Update: see the comment from one of the authors of the original paper below.
I did this on a Dragon 32 in 1987. I also did a manual one on graph paper using a set of coloured felt tips using values calculated on said Dragon 32.
I’d forgotten you once had a Dragon, Rob. I appear to have fallen amongst Tandy CoCo (== Dragon-ish) nerds here in Canada. Of course there’s a still-maintained multitasking OS for it: NitrOS-9
This will get you the exact replication, with the iteration max set at ~200. (I used C#)

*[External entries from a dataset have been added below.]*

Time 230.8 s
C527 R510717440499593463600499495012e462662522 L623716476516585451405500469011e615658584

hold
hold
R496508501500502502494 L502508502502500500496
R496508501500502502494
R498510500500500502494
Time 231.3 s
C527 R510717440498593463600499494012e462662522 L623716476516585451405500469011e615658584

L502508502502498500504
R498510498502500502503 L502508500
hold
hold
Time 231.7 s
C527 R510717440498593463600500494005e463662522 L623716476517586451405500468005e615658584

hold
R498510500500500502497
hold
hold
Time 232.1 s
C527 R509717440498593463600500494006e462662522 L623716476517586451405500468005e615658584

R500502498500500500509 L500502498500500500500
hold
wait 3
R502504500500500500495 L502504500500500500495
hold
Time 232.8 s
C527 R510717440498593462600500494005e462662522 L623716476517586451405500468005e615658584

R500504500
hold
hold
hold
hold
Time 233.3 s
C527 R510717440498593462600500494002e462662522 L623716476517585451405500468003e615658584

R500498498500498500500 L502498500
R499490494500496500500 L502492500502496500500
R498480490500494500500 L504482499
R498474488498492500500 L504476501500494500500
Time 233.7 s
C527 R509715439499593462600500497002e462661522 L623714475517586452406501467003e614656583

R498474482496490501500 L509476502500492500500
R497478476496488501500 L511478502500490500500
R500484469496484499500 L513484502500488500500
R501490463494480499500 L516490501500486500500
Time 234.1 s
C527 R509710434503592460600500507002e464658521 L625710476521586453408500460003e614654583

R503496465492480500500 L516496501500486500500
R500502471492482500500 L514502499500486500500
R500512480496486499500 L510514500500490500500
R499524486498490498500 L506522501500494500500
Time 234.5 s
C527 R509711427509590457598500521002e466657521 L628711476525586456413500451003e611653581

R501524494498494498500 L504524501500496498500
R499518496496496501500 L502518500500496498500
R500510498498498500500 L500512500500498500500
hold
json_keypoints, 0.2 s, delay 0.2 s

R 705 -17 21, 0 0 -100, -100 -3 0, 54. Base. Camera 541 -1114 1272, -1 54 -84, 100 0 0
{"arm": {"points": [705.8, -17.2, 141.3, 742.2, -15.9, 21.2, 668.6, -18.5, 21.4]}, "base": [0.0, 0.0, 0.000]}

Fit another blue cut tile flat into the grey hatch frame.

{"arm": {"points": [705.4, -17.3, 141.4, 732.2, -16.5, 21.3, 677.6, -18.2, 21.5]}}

for (int iy = 15; iy >= -15; iy–) {
double cy = 1.66 * delta * iy;
for (int ix = -35; ix <= 35; ix++) {
double cx = -0.75 + delta * ix;
Forgot the delta: delta = 0.035;
thanks! Seems to work perfectly
To nobody: if you are going to quote my recent disclosure you should give the reference: Grid spacing, iterations used in the 1978 first published rendering of the Mandelbrot set?. It took 40+ years for this to appear in print. To scruss: FORTRAN was supplied by the hardware manufacturer Rand-UNIVAC. 1978 was way too soon to see FORTRAN-77. I did not buffer the output—-one computation one pixel. No complex support used either, real and imaginary parts sufficed. You need to dust off your WRITE(6,10)
10 FORMAT(2H+*) and 20 FORMAT(2H+ ). By the way single precision was 36 bits and double was 72 bits.
Thanks you! And I wasn’t aware of the Stack Exchange thread at all: thanks for the update!